GitHub's journey towards microservices and more: 'We actually have our own version of Ruby that we maintain'

The Reg talks to Software Engineering veep Sha Ma


Interview GitHub has described efforts to break down its monolithic application architecture into microservices – and revealed that it still runs some services on AWS, even after the 2018 acquisition by Microsoft.

Sha Ma, VP of Software Engineering at GitHub spoke on the subject at the November Qcon Plus virtual developer event and spent some time with us afterwards.

The online code shack is among the world's busiest sites, used by over 50 million developers and hosting over 100 million repositories.

GitHub VP of Software Engineering Sha Ma at the Qcon Plus virtual developer event

GitHub VP of Software Engineering Sha Ma speaking at the Qcon Plus virtual developer event

GitHub was first built in 2008 using the Ruby on Rails web application framework. "GitHub's architecture is deeply rooted in Ruby on Rails," said Ma, adding that "a monolithic architecture got us pretty far," including multiple code deploys every day and high scale, "serving over a billion API calls daily."

People should still be able to work through command-line interfaces. That's why we're making it a priority to extract authentication as a core service outside the monolith, for enablement, so now people can use more of our systems when the web front end is not available...

The scale of the site demonstrates that claims that Ruby on Rails or a monolithic architecture do not scale are false. Why then is GitHub now migrating?

The decision is quite recent, Ma told us. "It really started at the beginning of this year. We acquired so many companies, like we've acquired Semmle which is based in Oxford, their primary stuff is in C and Python. And we've acquired Dependabot, NPM which is package management in JavaScript, and Pull Panda.

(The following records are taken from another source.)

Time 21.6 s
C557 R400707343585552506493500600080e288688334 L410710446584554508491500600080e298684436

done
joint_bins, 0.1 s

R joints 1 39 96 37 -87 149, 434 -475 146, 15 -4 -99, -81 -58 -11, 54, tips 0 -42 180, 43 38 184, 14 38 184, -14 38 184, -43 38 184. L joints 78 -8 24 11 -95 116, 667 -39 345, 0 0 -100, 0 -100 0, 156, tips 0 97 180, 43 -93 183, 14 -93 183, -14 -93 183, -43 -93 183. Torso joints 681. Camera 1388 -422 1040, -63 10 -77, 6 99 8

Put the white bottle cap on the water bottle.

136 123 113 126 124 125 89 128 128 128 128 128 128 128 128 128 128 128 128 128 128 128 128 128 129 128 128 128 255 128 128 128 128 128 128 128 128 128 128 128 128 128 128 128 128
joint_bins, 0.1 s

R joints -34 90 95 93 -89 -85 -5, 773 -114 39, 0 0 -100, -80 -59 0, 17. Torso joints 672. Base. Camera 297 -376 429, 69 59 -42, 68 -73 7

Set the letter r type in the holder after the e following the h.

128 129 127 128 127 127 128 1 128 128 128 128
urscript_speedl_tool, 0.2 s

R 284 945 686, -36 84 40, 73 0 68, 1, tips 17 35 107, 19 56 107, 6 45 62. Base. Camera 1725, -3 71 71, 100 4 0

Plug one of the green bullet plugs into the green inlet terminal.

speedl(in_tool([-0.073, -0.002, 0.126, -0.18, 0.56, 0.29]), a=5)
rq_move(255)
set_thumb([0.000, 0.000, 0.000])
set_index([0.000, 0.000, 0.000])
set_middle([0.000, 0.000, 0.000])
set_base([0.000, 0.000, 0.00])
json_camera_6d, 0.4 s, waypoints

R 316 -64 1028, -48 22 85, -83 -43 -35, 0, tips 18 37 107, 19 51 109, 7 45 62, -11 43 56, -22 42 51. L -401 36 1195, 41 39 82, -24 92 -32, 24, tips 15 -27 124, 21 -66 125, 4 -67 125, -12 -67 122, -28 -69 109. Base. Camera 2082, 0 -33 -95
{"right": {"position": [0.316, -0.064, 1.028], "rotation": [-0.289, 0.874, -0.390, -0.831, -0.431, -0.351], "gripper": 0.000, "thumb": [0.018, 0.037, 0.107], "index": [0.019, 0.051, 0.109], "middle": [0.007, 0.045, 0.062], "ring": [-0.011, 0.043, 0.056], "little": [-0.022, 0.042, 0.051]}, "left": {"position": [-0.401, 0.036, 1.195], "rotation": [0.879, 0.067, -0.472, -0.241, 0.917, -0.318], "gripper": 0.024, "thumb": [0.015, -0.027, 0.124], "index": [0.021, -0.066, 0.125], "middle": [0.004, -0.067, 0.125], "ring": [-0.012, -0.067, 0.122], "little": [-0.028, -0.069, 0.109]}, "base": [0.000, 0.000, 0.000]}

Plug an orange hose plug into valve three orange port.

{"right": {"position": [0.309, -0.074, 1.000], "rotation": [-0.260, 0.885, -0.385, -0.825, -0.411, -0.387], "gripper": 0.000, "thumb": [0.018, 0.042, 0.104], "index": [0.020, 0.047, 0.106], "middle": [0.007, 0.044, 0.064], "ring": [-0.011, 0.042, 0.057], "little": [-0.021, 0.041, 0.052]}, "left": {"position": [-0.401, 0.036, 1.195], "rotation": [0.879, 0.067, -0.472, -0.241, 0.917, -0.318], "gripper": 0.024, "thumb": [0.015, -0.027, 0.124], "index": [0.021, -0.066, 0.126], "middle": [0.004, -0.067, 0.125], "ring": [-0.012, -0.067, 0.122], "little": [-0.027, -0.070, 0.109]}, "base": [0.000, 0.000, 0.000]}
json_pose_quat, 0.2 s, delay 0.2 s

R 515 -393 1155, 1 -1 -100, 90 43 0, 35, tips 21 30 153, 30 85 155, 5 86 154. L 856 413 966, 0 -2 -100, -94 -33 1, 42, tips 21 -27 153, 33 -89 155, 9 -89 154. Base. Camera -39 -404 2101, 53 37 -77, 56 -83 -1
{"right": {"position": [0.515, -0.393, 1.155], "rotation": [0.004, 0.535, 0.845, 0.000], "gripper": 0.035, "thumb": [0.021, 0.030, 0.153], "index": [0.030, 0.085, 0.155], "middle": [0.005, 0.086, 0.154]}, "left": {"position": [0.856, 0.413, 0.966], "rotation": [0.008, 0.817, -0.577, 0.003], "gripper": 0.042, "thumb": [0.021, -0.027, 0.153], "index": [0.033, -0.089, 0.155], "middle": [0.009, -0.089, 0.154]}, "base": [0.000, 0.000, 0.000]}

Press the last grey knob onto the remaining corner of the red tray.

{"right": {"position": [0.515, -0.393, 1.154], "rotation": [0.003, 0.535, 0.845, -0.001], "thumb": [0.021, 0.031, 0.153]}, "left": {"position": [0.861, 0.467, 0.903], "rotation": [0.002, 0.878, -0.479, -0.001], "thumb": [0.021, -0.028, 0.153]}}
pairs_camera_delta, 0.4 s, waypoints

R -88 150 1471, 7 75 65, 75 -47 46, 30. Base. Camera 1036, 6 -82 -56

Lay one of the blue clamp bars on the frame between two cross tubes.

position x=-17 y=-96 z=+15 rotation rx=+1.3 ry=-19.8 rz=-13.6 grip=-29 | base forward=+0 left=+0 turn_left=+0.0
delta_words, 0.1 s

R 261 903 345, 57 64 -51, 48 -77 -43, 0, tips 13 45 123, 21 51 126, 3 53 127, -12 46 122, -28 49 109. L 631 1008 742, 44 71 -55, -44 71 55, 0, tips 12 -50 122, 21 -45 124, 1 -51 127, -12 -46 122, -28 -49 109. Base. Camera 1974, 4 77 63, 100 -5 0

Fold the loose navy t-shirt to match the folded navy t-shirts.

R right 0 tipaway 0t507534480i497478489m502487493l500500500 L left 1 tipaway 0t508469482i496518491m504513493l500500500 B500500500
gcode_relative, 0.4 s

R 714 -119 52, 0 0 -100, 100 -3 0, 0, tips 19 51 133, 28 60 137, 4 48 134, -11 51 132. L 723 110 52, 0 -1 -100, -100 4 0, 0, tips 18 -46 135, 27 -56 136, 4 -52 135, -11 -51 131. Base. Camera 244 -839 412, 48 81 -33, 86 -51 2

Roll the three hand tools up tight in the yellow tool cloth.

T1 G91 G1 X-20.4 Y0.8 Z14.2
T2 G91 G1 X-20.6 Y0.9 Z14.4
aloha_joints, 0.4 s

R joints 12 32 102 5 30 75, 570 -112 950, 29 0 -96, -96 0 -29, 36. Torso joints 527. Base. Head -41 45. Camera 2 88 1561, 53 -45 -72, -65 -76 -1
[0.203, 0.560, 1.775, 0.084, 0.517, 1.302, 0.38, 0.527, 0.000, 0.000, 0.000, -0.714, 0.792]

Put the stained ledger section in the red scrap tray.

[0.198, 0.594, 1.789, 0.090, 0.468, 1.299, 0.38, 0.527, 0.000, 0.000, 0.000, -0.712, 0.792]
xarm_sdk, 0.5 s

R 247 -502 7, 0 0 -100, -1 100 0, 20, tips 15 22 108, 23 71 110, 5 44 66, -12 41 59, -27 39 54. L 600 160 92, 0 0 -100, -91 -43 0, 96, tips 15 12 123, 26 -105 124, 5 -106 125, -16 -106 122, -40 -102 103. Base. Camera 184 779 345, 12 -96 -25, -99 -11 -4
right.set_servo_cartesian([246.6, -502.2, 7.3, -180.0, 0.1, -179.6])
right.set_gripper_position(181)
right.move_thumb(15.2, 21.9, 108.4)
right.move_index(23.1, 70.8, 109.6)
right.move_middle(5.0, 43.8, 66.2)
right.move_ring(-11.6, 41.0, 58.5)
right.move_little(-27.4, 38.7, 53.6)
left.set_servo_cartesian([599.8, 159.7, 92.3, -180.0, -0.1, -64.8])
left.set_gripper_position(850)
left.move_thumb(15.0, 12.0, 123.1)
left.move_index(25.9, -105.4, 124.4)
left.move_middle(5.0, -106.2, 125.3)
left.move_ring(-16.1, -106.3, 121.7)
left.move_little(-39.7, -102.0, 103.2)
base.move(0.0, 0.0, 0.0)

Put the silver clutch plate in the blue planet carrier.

Internally, we've also merged a few of the sister teams that were within Microsoft, so a lot of folks from Azure DevOps are now part of our team, and they are used to working in anything from C# to TypeScript.

"All that diversity which joined GitHub, which used to be just a Ruby on Rails shop, prompted us to think: how do we enable developers that have brought diversity in tech stack and skill set to be productive working together? That made us realise that the monolith as a sole development option is no longer viable."

Does that mean GitHub is migrating away from Ruby?

"Our strategy is not a complete replacement," said Ma. "The founders of GitHub were very deeply rooted in the Ruby community. They were contributors." GitHub has also hired leading Ruby developers over the years. "We actually have our own version of Ruby that we maintain," she told us.

"When things work well with GitHub then we contribute back into the Ruby open source... There are things we've done with the Ruby code base that are highly custom to make GitHub as performant as possible. We know we're never going to get away from that completely, and a lot of people are still very productive in that code base. For us it's going to be a hybrid environment for the foreseeable future."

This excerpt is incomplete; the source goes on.